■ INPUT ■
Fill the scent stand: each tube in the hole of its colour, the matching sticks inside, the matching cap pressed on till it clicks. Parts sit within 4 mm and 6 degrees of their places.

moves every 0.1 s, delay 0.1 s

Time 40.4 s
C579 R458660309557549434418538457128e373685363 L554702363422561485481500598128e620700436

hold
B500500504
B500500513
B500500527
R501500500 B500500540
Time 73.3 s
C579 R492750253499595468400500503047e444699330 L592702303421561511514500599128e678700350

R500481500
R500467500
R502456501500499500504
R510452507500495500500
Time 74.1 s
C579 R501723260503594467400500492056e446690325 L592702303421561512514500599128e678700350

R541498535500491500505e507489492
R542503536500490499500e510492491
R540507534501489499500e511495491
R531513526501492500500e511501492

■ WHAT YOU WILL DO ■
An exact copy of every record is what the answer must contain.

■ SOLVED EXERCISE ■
Fill the scent stand: each tube in the hole of its colour, the matching sticks inside, the matching cap pressed on till it clicks. Parts sit within 4 mm and 6 degrees of their places.

moves every 0.1 s, delay 0.1 s

Time 40.4 s
C579 R458660309557549434418538457128e373685363 L554702363422561485481500598128e620700436

hold
B500500504
B500500513
B500500527
R501500500 B500500540
Time 73.3 s
C579 R492750253499595468400500503047e444699330 L592702303421561511514500599128e678700350

R500481500
R500467500
R502456501500499500504
R510452507500495500500
Time 74.1 s
C579 R501723260503594467400500492056e446690325 L592702303421561512514500599128e678700350

R541498535500491500505e507489492
R542503536500490499500e510492491
R540507534501489499500e511495491
R531513526501492500500e511501492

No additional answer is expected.